Dudo, sin embargo, que legítimamente tras esos procesos no pudiéramos alzar una exigencia política
universal relativa al desarrollo de un proyecto de sociedad autónoma, sin tutelajes metropolitanos. Si bien
la argumentación de B. Anderson resulta convincente al señalar que no existe relación necesaria entre
«nacionalismo» y «fascismo» (Comunidades imaginadas, Fondo de Cultura Económica, México, p.209),
eso no implica que no haya relación alguna (y elucidar esa relación sigue siendo en buena medida una
tarea pendiente). Es cierto que mientras el «racismo» plantea al otro como inconvertible, el
«nacionalismo» no niega la posibilidad de una inclusión de ese otro (a partir de la nacionalización) dentro
de la propia comunidad imaginada. Del mismo modo, mientras que la posición racista habitualmente se
manifiesta al interior de unas fronteras nacionales, la posición nacionalista se hace manifiesta de cara al
exterior. Sin embargo, habría que preguntarse qué ocurre cuando la «nacionalidad», de forma solapada, es
construida como una categoría identitaria naturalizada, más allá del estatuto jurídico de la persona. Dicho
en otras palabras: si una sociedad instituye como estable la equivalencia entre «nacionalidad» y una
«raza» o «etnia» particular, entonces, el efecto del nacionalismo termina siendo la reivindicación racista o
etnocéntrica. Tal parece ser la operación discursiva que algunos grupos de derecha plantean en EEUU
(que no dudan en plantear como «extranjeros» a una parte de la población nacional). Más en general,
cualquier variante nacionalista que construya una presunta «esencia nacional» (una identidad fija) plantea
como contratara la imposibilidad de integrar una diferencia determinada. En ese nivel, el nacionalismo
puede devenir una forma de fascismo: la superioridad de la nación se materializa en exterminio de los
“extranjeros” allí donde estén.
(2) La búsqueda pública del «interés general» ha seguido derroteros distintos y contrapuestos: desde el
genocidio de una disidencia política relevante hasta el precario intento de una consolidación institucional
desestabilizada menos por el poder militar que por el poder económico; desde la privatización de lo
público y el crecimiento del endeudamiento estatal hasta la reconstrucción de un modelo agro-exportador
ante el incremento de la demanda externa de materias primas. En suma: más que constatar respuestas que
de forma universal han priorizado unos intereses particulares con consecuencias colectivas nefastas, lo
que resulta claro es que las respuestas específicas a lo que constituye en un momento dado el “interés
general” varían de período en período y de gobierno en gobierno. Como significante en el campo político,
la significación de dicho “interés” varía según la posición política en la que nos situemos. Nada diferente
ocurre con la noción de «lo nacional-popular»: carece de un significado estable. Su sentido depende de la
articulación que un discurso político específico efectúe. Si bien dicha inestabilidad semántica forma parte
del juego democrático, al menos para muchos de nosotros el sentido de la democracia ha estado mucho
menos vinculado a la pertenencia a una comunidad nacional que a la posibilidad de acceso igualitario a
ciertas oportunidades sociales (laborales, intelectuales, educativas, etc.) que, ciertamente, no fueron
moneda corriente en las últimas décadas en Argentina para una parte importante de la población.

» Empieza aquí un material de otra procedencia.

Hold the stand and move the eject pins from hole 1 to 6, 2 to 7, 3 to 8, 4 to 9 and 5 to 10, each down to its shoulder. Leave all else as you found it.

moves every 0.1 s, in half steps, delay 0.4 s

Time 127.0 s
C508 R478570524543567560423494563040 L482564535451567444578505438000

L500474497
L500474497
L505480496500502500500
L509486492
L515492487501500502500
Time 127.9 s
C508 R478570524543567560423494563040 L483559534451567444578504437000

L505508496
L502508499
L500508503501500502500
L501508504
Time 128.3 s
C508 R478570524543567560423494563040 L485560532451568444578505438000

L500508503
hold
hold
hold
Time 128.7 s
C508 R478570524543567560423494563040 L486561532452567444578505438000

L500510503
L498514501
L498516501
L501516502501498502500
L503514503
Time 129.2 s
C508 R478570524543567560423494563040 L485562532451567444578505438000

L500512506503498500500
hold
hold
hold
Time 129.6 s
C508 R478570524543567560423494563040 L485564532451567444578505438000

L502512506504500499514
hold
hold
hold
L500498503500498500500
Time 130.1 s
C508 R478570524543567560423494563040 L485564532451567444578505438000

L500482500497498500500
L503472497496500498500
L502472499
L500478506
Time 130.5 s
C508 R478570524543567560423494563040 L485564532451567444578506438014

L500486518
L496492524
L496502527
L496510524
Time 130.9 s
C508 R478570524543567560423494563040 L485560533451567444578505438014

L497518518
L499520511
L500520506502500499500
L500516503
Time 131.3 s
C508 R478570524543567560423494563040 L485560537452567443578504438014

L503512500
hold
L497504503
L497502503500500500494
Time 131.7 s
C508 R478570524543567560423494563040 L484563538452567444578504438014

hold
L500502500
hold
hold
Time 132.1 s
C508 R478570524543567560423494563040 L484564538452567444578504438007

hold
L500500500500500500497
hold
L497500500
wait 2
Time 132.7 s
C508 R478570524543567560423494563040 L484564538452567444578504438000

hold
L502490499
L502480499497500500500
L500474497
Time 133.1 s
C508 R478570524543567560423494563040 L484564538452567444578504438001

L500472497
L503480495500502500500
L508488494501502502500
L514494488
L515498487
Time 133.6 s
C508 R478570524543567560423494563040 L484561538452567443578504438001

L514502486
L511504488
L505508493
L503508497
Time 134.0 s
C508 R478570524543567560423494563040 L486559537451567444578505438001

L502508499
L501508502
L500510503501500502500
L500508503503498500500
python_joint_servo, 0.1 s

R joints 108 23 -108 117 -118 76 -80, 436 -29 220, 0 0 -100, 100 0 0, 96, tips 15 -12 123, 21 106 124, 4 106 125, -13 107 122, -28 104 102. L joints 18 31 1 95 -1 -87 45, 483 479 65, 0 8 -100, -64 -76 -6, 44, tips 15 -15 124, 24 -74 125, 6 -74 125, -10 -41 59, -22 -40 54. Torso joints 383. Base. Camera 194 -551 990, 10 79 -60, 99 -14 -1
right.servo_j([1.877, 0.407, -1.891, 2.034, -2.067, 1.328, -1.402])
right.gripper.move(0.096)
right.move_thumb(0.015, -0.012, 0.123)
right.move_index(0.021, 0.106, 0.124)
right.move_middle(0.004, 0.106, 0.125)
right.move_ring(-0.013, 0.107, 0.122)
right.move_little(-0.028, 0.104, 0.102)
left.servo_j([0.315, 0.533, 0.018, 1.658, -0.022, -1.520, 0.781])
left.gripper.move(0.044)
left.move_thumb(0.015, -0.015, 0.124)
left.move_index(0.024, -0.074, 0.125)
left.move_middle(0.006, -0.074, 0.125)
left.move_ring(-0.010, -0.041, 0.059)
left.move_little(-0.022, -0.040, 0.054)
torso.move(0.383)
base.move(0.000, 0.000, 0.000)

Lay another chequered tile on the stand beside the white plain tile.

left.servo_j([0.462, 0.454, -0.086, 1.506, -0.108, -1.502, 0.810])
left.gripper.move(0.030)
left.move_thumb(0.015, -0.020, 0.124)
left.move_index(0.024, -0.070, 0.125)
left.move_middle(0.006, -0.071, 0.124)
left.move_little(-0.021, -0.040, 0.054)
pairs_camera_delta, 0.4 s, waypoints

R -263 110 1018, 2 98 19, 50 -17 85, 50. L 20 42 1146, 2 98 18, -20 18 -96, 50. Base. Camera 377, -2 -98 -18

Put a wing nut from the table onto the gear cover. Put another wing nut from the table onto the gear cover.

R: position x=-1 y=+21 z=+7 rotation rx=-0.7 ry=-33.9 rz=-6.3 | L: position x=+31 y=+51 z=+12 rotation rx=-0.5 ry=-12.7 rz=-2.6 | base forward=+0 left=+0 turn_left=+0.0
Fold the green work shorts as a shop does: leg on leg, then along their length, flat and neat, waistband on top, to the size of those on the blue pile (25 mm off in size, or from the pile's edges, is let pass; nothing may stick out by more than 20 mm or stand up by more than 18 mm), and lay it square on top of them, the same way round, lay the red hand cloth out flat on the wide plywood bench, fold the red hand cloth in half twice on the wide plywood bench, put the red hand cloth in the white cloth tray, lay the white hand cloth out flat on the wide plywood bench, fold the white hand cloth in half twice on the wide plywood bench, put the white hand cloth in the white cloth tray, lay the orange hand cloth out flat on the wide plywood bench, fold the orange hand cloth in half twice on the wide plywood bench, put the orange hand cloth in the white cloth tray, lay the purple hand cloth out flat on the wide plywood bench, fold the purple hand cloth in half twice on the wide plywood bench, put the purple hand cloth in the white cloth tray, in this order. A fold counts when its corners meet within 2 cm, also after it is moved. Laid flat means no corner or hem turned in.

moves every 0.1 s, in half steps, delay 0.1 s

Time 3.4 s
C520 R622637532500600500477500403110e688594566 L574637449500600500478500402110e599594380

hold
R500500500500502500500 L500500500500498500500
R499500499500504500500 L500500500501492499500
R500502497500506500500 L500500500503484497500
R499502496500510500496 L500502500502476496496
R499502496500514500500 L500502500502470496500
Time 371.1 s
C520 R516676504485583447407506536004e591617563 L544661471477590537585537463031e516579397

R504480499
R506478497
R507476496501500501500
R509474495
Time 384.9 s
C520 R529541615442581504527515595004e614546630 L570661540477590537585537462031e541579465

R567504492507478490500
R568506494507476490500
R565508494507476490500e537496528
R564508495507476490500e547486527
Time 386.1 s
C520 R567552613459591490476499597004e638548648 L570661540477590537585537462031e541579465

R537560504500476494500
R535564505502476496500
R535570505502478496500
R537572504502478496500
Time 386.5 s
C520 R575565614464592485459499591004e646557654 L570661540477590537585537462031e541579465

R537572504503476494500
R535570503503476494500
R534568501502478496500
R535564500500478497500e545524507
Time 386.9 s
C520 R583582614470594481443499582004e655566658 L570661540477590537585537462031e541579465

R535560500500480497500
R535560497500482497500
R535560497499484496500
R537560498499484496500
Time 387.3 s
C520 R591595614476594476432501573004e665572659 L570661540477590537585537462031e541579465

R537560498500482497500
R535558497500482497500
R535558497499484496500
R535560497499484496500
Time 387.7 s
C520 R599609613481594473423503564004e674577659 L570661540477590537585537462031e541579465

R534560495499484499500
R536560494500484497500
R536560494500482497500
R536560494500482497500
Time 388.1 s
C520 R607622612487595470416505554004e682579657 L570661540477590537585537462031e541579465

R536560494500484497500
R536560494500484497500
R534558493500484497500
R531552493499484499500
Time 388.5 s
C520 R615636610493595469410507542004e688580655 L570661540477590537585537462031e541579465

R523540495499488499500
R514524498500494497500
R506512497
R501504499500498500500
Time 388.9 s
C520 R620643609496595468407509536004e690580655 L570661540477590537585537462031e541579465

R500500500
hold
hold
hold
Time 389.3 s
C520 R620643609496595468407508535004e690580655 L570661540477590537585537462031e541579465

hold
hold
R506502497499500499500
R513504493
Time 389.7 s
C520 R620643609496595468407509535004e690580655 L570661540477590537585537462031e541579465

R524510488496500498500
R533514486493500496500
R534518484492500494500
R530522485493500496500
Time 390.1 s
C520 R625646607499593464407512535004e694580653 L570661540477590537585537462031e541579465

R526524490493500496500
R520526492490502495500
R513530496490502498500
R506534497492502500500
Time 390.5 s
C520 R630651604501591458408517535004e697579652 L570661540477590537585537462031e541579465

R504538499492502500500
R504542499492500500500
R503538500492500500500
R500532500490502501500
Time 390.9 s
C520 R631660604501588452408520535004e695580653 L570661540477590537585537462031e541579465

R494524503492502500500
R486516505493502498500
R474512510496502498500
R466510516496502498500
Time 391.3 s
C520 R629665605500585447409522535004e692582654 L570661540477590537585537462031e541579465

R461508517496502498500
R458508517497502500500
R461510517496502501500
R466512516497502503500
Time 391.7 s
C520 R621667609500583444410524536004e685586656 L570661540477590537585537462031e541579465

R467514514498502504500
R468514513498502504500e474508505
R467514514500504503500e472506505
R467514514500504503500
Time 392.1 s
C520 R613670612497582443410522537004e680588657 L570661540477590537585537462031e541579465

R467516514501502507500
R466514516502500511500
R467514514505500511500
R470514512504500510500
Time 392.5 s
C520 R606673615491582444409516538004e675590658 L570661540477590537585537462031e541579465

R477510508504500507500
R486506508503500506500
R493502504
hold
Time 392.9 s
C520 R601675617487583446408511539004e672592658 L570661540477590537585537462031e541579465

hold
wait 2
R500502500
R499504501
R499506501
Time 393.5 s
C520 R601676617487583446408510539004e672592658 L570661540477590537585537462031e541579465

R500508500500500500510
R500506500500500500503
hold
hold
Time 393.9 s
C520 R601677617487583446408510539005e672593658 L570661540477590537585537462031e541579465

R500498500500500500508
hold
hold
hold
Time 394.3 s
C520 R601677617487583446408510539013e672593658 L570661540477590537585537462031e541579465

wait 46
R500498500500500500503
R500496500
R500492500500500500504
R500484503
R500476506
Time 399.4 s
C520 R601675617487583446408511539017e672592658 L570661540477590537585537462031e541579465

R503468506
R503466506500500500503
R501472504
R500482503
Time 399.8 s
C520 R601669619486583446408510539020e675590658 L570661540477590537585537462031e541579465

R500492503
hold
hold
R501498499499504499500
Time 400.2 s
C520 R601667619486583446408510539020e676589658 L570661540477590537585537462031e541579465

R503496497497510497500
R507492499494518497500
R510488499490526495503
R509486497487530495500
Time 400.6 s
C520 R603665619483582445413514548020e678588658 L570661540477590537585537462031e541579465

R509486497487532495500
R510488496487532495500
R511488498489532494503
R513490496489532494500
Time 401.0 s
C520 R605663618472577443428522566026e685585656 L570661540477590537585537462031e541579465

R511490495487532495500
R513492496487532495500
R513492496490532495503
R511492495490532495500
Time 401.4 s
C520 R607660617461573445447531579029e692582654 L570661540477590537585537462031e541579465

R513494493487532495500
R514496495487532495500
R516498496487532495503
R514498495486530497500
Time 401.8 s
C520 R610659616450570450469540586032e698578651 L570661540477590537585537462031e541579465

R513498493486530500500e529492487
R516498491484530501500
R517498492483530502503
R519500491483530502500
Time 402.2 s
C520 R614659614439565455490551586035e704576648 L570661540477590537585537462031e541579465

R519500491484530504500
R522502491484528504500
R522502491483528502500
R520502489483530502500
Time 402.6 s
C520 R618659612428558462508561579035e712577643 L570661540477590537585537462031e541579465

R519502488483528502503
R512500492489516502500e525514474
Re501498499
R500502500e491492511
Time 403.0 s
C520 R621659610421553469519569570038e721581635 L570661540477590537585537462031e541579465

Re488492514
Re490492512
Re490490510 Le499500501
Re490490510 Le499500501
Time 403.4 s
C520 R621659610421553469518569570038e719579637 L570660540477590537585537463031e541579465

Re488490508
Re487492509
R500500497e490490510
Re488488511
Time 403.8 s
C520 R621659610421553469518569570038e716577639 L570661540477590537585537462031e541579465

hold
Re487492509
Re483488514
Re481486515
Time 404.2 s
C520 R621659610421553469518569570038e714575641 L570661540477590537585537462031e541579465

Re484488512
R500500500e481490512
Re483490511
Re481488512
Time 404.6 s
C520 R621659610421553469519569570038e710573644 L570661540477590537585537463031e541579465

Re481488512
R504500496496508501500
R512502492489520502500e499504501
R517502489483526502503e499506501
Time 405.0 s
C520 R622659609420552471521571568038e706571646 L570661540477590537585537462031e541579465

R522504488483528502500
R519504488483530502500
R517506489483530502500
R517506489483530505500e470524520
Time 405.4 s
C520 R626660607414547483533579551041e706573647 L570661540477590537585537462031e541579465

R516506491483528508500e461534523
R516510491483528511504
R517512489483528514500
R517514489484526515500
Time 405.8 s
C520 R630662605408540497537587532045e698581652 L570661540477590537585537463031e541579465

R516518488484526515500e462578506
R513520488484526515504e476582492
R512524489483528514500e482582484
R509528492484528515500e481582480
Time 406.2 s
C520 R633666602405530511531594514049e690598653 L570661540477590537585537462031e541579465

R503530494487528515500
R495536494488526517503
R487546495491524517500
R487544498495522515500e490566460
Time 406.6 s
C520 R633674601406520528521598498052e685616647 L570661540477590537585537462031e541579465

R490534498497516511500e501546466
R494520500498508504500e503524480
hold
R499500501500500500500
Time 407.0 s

(3) En este sentido, evitar juicios morales unilaterales tanto sobre los sujetos migrantes como sobre los
sujetos nativos es escapar a una lógica binaria y simplista que atribuye comportamientos homogéneos a
sujetos heterogéneos. Es tan cierto sostener que algunos grupos de inmigrantes se mueven por los
espejismos de bonanza económica sobre alguna patria lejana como afirmar que otros se mueven por el
deseo de cambio cultural, por la voluntad de salirse de una específica forma de vida o incluso por una
voluntad de vivir amenazada en su país de origen. A la inversa, es inverosímil sostener que la estancia
permanente de las poblaciones nativas responde a la altruista «decisión» de defender lo nacional.